Misuse of Special Libraries
Libraries like context, designed to pass data between multiple goroutines, require special attention during use as they may cause data races.
Misuse of Channels
select {
case <- c.closed:
default:
close(c.closed)
}
Since the default statement may be triggered multiple times, a channel may be closed multiple times, leading to a panic.
ticker := time.NewTicker()
for{
f() // heavy function
select {
case <- stopCh: return
case <- ticker:
}
}
For the above code, when f is a time-consuming function, it’s possible for both stopCh and ticker cases to be satisfied after one loop iteration, making it unclear which case will be entered first.

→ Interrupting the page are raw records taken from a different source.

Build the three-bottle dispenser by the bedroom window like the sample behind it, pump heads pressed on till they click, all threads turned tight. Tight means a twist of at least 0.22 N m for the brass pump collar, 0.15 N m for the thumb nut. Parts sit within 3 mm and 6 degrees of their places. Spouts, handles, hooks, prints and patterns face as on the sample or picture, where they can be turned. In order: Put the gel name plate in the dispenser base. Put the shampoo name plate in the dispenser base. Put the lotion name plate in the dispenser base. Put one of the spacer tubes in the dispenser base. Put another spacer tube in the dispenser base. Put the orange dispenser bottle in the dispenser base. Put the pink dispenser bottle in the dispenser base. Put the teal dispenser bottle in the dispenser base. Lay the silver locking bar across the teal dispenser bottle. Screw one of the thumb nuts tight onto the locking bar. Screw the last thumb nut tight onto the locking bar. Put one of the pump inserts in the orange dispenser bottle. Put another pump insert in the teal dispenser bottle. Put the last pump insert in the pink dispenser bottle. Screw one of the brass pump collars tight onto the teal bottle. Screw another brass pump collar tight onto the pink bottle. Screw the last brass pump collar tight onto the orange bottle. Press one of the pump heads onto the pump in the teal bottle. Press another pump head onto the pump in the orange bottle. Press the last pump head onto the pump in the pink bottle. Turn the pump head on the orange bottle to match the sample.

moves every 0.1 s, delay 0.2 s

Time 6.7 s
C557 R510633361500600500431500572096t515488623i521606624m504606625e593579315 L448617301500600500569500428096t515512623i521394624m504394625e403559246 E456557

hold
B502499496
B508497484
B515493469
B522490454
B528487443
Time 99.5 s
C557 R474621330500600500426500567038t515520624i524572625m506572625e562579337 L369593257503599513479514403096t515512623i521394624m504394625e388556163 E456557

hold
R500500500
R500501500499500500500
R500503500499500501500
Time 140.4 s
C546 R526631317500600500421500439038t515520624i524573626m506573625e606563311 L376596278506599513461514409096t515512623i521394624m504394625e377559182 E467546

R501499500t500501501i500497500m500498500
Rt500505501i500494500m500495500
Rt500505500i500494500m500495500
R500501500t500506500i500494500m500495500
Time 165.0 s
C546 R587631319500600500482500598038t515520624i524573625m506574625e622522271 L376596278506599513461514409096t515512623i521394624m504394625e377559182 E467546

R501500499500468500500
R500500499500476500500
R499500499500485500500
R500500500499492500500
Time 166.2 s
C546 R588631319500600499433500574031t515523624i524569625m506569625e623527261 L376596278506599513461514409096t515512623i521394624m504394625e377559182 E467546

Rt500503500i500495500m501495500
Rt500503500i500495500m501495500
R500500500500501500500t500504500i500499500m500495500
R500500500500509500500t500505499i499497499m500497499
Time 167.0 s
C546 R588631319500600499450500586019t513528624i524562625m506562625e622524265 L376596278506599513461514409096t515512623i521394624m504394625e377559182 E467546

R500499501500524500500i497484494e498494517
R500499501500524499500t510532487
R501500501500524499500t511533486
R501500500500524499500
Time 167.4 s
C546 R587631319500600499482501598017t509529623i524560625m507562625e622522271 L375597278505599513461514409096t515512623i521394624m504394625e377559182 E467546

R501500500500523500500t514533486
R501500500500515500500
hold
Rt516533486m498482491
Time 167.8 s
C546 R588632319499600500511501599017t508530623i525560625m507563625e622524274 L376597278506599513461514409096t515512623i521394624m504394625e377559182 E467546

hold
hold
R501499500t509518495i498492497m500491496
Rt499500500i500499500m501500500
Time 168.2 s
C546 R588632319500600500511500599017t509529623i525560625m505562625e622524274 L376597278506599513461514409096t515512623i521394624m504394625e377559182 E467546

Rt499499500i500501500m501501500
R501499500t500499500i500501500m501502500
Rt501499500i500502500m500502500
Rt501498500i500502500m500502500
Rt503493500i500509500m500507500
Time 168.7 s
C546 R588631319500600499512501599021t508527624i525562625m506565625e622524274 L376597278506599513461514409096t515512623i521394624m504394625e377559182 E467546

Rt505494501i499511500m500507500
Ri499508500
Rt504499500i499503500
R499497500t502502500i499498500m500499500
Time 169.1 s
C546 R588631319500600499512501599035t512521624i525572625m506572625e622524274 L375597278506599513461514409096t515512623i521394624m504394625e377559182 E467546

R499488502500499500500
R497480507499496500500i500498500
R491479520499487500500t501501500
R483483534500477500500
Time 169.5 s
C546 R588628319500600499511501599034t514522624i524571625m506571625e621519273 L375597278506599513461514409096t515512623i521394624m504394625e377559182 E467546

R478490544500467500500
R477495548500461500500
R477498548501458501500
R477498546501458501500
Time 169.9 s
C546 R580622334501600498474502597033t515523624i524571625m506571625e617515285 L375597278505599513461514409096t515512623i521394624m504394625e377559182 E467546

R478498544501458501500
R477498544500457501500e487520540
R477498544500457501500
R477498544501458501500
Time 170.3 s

Misuse of Special Libraries
timer := time.NewTimer(0)
if dur > 0 {
timer = time.NewTimer(dur)
}
select {
case <- timer.C:
case <- ctx.Done():
return nil
}
In the above code, since the timer created in the first line has a timeout of 0, it will immediately trigger the first case in the select, leading to behavior that does not match expectations.
Conclusion
Go’s features make thread creation and data passing very easy, but the pitfalls of inter-thread communication still exist. The paper suggests that Go’s message-passing mechanism can lead to more bugs. In my view, Go’s message-passing mechanism, compared to traditional shared memory mechanisms, adds an additional layer of logical abstraction. This feature sometimes prevents traditional multithreading programming experience from being directly applicable, but by understanding the underlying mechanisms, one can quickly accumulate concurrency programming experience based on Go’s language features.